As the use cases of the web expanded to include sensitive data transactions, some security was needed. Multiple encryption schemes were developed to help secure HTTP, including S-HTTP and the eventual winner, HTTPS.

Originally, the difference between HTTP and HTTPS was one of layering. In HTTP, messages were written to the network directly, and in HTTPS, a secure connection was established between the client and server using SSL (an encryption and authentication protocol), and standard HTTP messages were written to the encrypted connection. Browsers signaled HTTP websites with an open lock icon, whereas HTTPS websites received a closed lock. Later, SSL evolved into TLS, although people sometimes still refer to it as SSL.

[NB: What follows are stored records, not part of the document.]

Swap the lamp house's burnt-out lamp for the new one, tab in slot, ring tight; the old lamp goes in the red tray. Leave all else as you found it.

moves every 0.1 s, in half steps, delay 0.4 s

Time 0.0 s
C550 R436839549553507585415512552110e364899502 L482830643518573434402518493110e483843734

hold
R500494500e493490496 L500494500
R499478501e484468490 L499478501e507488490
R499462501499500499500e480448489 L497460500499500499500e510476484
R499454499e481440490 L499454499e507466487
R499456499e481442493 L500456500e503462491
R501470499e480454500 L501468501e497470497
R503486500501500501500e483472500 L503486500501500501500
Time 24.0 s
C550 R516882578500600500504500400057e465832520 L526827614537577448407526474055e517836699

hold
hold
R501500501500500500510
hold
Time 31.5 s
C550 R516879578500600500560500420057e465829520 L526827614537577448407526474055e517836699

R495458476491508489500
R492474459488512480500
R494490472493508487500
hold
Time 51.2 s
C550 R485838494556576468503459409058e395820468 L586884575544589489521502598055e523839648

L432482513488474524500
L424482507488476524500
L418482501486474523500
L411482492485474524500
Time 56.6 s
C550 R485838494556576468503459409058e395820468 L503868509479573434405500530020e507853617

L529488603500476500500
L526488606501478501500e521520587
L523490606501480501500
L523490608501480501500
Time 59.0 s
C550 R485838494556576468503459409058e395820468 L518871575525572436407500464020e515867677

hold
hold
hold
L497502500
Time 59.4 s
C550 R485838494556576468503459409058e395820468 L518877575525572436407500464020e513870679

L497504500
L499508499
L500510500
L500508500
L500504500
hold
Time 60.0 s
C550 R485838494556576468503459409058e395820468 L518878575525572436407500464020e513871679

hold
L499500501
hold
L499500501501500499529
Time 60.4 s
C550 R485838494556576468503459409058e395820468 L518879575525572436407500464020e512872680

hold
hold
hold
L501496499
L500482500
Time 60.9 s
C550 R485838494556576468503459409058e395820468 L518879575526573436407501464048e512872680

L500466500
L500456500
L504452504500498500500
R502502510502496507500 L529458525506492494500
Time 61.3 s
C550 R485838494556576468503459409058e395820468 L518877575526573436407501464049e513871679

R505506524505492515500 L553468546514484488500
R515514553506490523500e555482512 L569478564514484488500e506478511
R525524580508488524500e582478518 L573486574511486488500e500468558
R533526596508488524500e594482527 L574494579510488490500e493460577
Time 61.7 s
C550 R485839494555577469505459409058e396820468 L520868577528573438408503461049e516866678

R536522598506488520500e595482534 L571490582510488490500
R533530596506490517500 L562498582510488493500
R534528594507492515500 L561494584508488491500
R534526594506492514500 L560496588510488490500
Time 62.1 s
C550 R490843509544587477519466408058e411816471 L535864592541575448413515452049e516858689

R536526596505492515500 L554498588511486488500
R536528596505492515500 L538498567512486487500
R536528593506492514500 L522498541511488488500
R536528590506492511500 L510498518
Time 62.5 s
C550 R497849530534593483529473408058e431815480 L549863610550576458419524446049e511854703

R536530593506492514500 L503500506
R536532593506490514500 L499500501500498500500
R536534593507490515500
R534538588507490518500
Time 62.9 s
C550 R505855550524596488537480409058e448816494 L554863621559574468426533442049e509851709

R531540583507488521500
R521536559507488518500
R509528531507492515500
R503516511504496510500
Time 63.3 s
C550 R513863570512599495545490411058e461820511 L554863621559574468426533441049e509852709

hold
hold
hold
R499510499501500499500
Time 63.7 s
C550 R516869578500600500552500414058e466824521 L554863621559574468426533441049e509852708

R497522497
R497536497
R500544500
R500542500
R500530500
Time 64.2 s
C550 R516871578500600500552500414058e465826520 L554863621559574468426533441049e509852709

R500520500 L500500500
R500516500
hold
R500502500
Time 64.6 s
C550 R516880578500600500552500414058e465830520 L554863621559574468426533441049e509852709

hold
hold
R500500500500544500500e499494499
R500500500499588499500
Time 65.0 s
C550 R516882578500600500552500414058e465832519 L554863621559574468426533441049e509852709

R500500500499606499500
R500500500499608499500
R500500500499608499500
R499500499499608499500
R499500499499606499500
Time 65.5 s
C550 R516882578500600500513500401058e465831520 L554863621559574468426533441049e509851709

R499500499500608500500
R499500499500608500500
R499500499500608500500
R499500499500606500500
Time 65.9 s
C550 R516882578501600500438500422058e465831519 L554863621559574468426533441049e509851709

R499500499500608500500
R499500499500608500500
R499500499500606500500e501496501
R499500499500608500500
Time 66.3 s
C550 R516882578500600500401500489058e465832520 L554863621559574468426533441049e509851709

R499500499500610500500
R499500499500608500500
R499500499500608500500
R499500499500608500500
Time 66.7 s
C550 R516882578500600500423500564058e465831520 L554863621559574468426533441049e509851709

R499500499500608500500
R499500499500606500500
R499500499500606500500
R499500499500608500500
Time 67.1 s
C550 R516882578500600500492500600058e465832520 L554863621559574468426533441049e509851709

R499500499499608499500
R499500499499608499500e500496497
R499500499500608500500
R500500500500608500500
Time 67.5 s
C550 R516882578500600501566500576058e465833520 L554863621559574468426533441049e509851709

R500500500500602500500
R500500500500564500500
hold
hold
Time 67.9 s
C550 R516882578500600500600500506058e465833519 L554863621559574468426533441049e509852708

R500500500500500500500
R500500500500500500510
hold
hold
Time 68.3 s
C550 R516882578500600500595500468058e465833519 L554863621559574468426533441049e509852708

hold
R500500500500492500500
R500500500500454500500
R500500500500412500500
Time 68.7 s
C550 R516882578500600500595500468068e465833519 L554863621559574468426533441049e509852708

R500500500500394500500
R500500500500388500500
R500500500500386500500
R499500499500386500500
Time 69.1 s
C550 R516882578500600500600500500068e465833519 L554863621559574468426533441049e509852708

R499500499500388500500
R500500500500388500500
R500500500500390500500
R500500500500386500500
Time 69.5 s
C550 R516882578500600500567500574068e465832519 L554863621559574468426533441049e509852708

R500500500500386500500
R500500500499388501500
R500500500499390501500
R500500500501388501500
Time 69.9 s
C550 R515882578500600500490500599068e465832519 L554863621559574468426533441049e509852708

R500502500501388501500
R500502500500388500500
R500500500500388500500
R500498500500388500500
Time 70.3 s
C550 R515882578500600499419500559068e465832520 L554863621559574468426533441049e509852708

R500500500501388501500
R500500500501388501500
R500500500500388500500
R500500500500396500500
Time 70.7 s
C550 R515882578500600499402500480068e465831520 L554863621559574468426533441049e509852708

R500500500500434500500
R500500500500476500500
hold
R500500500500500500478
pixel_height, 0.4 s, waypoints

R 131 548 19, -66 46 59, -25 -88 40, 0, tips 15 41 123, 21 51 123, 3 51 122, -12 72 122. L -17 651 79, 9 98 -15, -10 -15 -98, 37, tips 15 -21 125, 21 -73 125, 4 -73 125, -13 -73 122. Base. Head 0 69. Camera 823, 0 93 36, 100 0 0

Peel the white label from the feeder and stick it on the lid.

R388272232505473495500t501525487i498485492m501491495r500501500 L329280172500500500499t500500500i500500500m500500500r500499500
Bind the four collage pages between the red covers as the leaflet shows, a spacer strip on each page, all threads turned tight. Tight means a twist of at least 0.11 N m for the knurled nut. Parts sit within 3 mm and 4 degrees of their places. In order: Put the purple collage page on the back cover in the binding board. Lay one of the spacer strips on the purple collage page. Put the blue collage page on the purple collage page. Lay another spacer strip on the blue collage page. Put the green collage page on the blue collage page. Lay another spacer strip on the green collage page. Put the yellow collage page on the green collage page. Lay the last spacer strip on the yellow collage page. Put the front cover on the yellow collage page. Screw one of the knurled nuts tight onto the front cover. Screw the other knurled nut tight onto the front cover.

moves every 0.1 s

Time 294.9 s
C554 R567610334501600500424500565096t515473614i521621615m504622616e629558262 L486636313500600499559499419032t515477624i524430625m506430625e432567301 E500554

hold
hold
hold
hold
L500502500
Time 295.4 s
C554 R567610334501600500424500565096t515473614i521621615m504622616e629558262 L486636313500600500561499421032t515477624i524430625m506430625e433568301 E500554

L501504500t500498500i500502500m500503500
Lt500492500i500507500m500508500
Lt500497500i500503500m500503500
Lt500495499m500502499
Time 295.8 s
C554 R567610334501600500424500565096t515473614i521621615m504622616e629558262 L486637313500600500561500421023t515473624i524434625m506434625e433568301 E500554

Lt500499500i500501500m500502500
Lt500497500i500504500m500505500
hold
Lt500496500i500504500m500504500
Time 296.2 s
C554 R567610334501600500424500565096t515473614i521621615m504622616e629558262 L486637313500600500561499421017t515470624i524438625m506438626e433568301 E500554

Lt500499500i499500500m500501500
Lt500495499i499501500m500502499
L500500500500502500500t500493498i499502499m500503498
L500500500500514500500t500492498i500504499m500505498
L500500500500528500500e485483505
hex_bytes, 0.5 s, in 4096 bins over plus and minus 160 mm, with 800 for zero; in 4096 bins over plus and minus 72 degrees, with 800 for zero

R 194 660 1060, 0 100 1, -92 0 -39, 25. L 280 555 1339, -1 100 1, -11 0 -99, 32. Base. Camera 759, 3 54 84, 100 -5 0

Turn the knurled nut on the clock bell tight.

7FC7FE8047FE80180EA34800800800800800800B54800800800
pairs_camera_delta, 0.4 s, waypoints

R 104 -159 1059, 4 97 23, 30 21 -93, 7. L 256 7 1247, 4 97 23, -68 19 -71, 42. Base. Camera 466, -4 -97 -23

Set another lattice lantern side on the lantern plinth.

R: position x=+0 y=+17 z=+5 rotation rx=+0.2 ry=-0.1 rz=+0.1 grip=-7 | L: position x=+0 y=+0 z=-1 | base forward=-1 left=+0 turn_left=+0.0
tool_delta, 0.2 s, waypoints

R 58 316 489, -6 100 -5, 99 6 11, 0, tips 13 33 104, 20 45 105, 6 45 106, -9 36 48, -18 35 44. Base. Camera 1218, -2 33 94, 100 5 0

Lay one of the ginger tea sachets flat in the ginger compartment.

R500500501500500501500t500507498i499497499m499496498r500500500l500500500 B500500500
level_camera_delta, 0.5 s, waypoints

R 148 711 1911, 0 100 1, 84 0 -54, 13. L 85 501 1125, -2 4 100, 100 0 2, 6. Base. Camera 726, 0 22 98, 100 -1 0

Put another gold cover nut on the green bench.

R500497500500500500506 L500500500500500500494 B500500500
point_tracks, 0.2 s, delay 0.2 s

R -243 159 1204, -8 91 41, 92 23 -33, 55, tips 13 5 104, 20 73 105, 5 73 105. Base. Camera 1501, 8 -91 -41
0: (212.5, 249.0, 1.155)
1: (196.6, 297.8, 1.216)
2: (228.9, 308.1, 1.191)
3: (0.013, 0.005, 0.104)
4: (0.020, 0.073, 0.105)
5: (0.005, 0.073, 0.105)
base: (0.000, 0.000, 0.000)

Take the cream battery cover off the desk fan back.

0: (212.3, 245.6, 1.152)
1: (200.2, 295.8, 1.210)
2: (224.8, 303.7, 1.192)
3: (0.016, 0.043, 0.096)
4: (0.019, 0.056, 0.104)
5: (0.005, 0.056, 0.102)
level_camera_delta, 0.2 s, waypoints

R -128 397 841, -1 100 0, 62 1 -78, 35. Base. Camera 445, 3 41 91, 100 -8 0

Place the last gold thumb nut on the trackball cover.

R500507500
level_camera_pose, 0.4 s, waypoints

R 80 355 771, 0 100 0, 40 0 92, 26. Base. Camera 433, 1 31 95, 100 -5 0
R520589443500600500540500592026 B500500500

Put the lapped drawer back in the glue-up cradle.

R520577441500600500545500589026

As websites became much more complex, embedded scripts and dynamic content became commonplace. Serving insecure content on a secure web page was identified as a risk and HTTPS started to take on a more nuanced meaning. Rather than just HTTP on an encrypted connection, HTTPS meant secure HTTP. For example, cookies became a popular way to store state in the client for managing web sessions. Cookies obtained over a secure connection were not allowed to be sent over insecure HTTP or modified by data obtained over HTTP. New privacy-sensitive features now require HTTPS (such as the Location API). This distinction between HTTP and HTTPS has been further codified by the W3C, the standards body in charge of the web, in their Secure Contexts document.

To break it down:

HTTP is a protocol for transferring hypertext
TLS/SSL is a protocol for encrypted communication
HTTPS is a protocol for transferring secure hypertext

	HTTP	HTTPS
Unencrypted	✔️	❌
Encrypted with TLS	✔️	✔️

Opportunistic Encryption is the bottom left ✔️. While only HTTPS sites are treated as secure by the browser (as indicated by a green lock security indicator), encrypted HTTP is preferable to unencrypted HTTP.

Browser support

All versions of Firefox since Firefox 38 (May 2015) have supported Opportunistic Encryption in its original form (without certificate validation). Firefox has recently added support for certificate validation in Firefox Nightly and will support it in an upcoming official release. We believe that Opportunistic Encryption is a meaningful advance in web security. We hope that other browsers follow Firefox’s lead and enable Opportunistic Encryption.

To be clear, Opportunistic Encryption is not a replacement for HTTPS. HTTPS should always be used when both strong encryption and authentication are required. For sites that don’t have the resources to fully move to HTTPS, Opportunistic Encryption can help, providing both added security and performance. Every bit counts.